Weber M L, Taylor C P
Department of Neuroscience Pharmacology, Parke-Davis Pharmaceutical Research, Division of Warner-Lambert Co., Ann Arbor, MI 48105.
Brain Res. 1994 Nov 21;664(1-2):167-77. doi: 10.1016/0006-8993(94)91967-4.
In vitro ischemia (IVI) was simulated with rat hippocampal slices in medium lacking D-glucose, equilibrated with 95% nitrogen, 5% carbon dioxide. Within 5-8 min, synaptic potentials disappeared and a DC negative shift (5-15 mV) occurred. Prolonged application of 95% oxygen and D-glucose 12 min later did not allow synaptic potentials to recover. Slices pretreated with sodium channel blocking drugs allowed synaptic potentials to recover after IVI. Tetrodotoxin (TTX, 100-600 nM), the anticonvulsant phenytoin (5.0 to 100 microM) and the local anesthetic lidocaine (2.0 to 200 microM) each delayed or prevented negative DC shifts from IVI. Histological examination showed that drug treatments also prevented CA1 pyramidal cell damage from IVI. Neuroprotection occurred without blocking synaptic potentials or presynaptic fiber volleys, suggesting relevance for treatment of brain ischemia.

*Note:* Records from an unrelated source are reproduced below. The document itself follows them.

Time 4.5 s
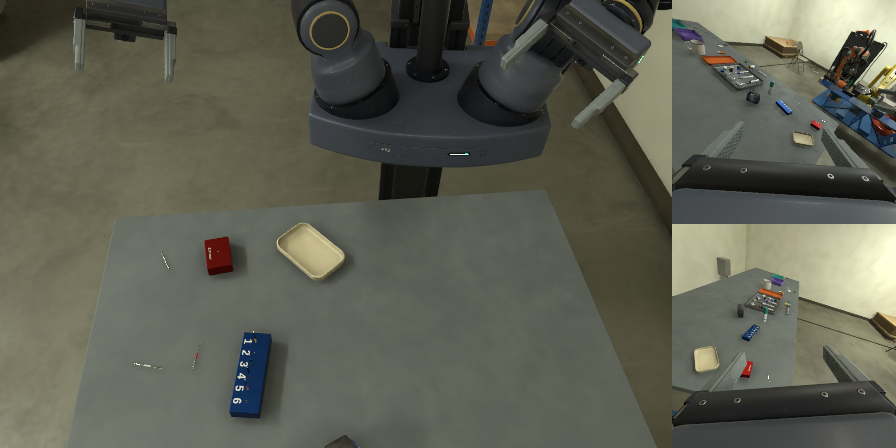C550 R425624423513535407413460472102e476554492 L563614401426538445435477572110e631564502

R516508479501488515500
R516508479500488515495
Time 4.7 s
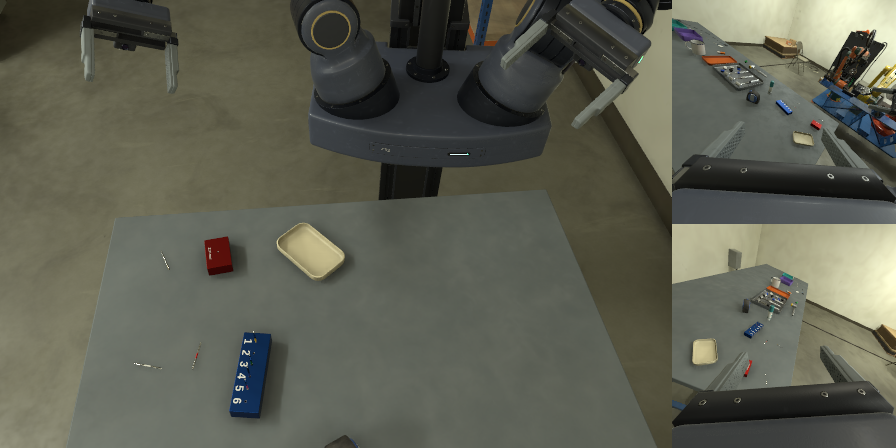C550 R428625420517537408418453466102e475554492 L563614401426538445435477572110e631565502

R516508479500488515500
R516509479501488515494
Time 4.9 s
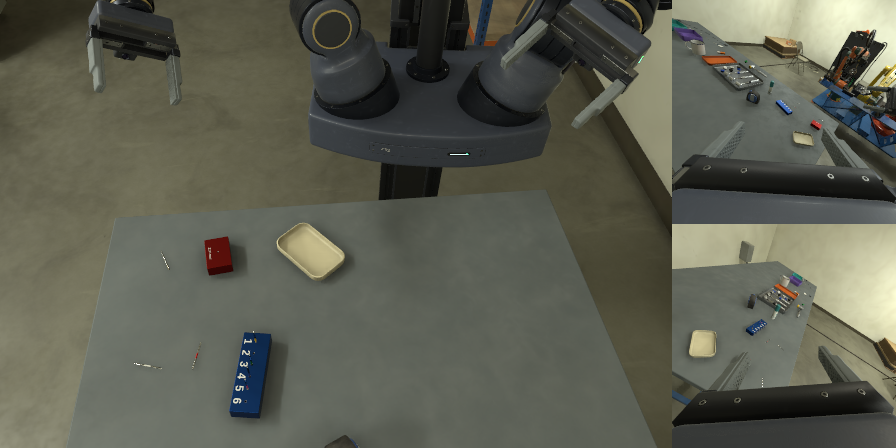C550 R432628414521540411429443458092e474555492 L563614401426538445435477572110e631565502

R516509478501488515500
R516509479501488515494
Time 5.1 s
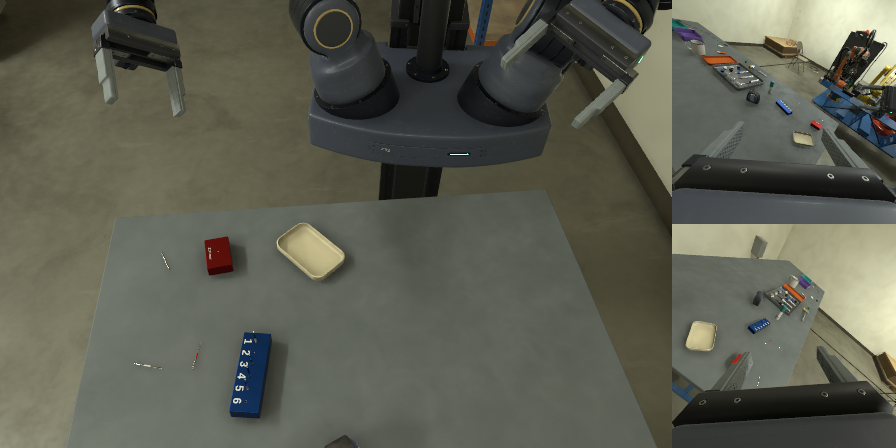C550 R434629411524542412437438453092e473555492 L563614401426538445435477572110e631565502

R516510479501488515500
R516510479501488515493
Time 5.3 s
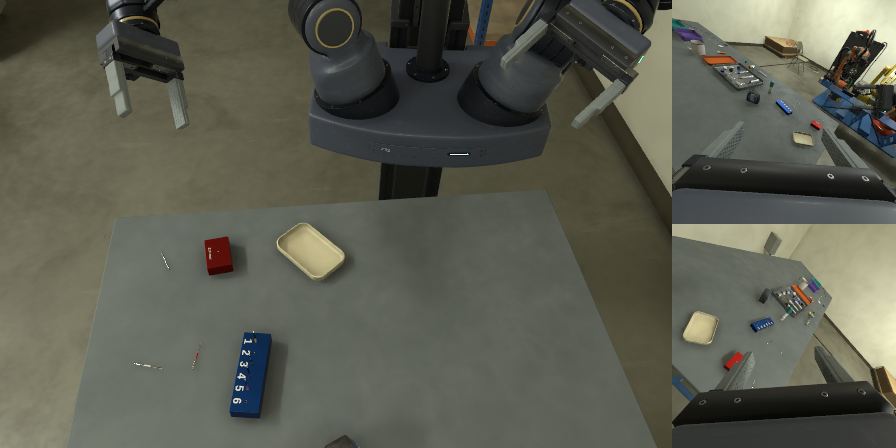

利用大鼠海马切片在缺乏D-葡萄糖的培养基中模拟体外缺血(IVI),该培养基用95%氮气和5%二氧化碳平衡。在5-8分钟内,突触电位消失,并出现直流负向偏移(5-15毫伏)。12分钟后长时间施加95%氧气和D-葡萄糖并不能使突触电位恢复。用钠通道阻断药物预处理的切片在IVI后可使突触电位恢复。河豚毒素(TTX,100-600纳摩尔)、抗惊厥药苯妥英(5.0至100微摩尔)和局部麻醉药利多卡因(2.0至200微摩尔)均可延迟或防止IVI引起的直流负向偏移。组织学检查表明,药物治疗还可防止IVI引起的CA1锥体细胞损伤。神经保护作用的发生并未阻断突触电位或突触前纤维放电,提示其与脑缺血治疗相关。